Tool goes Rush (circa late ’70s/early ’80s)!
I always have the same experience with every Tool album I’ve ever listened to (except maybe 10,000 Days, which was the first one): I don’t love it the first few times, then later I love it. Maybe this will happen this time too, but I kind of doubt it.
This is the Tooliest of Tool albums, most of what we associate with this band – Carey’s excellent, interesting drum patterns, Chancellor’s intricate bass parts, Jones’ riffs and full chords, and Keenan’s powerful but usually restrained singing (with overdubs) – which is exactly what I think most Tool fans probably want. After all, it has been years and years, so an album that sounds exactly like the band sounds (with a few notable exceptions) should please everyone, right?
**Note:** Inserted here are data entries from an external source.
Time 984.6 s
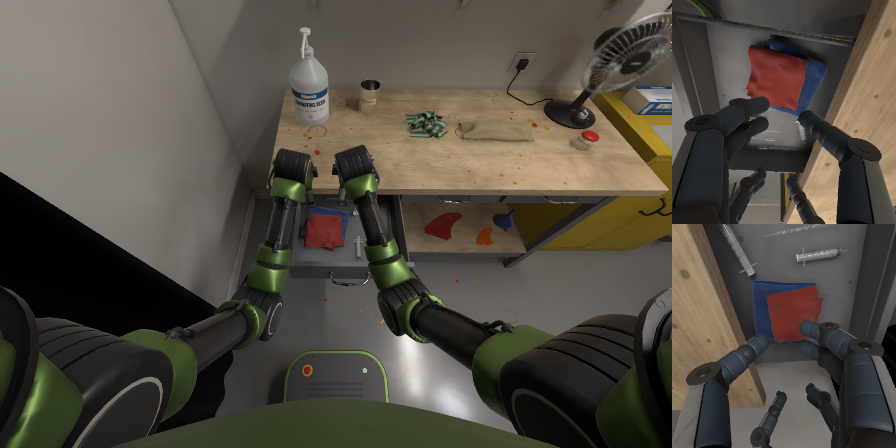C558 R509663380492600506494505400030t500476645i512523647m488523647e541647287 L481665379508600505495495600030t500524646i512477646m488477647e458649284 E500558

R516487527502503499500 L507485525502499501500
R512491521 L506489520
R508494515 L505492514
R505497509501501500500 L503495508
But the thing is, it often sounds so much like Tool that it reminds you of other, better Tool albums and songs. It’s like an imitation of the real thing, at times, or an echo of the past, or something like that. I can detect two reasons that I can think of for this feeling I’m getting: The first is that the riffs are less knotty because the time signatures are way more conventional. The music is therefore more accessible but also ess interesting and compelling. The other thing is that Chancellor is just mixed way too low, at least as far as I can hear. (Or he is mostly playing really boring parts doubling Jones.) Chancellor is one of the two best parts of this band and I want to hear him as much as I can hear Carey. Maybe it’s my headphones – could very well be – but there’s like one song that I really hear a classic Chancellor bass part. (And folks, this is a long album.)
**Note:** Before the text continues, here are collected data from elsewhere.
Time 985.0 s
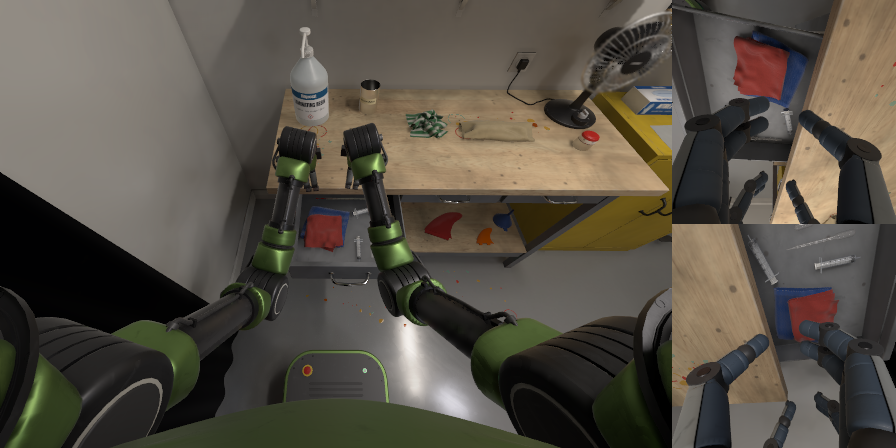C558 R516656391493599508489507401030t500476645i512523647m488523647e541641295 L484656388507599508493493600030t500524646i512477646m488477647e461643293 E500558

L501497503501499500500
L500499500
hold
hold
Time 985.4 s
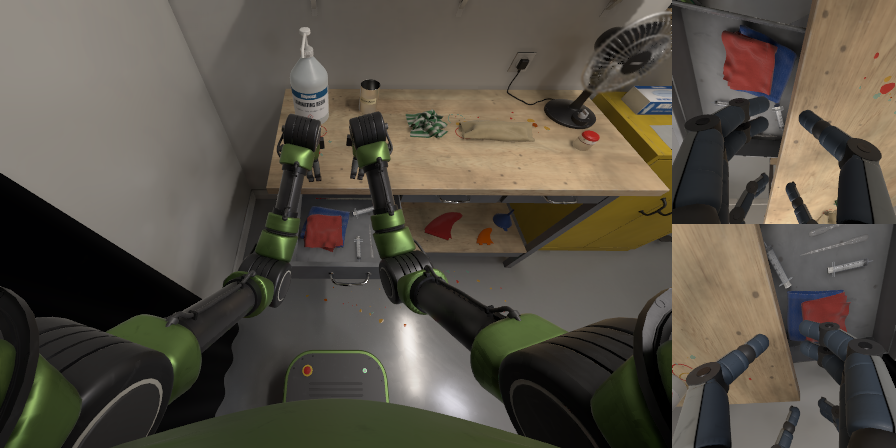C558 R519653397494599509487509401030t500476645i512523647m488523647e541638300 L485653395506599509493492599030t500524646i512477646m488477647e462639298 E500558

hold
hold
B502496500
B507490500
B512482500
I am listening to the digital version, not the CD/LP and so my experience is considerably different, which is why I led with the Rush joke. The bonus tracks on the digital version, available on mp3 juice – added into the sequencing instead of tacked on the end – are almost entirely Carey fooling around with synthesizers (and some drums) and sound, at times, very much like Rush circa Permanent Waves. (Well, maybe it’s Carey’s limited synthesizer parts on the regular tracks that sound like that. Either way.) These tracks feel like basically the only new thing in the band, but the band isn’t playing on most of them (as far as I can tell). They add to the length, though they don’t necessarily take away from the experience just because they don’t sound much like Tool, but they also aren’t really integrated into Tool’s sound.
I like this enough because I am a fan of the band and I like what they do. Even imitation Tool still appeals to me. But this album feels to me as much like a disappointing reunion album as I could imagine without me actually hating that album (if that makes sense).
Kind of meh. (And absurdly long.)
6/10
PS: Their concert tickets were absurdly expensive and I didn’t see them. I wonder how much that factored into this review.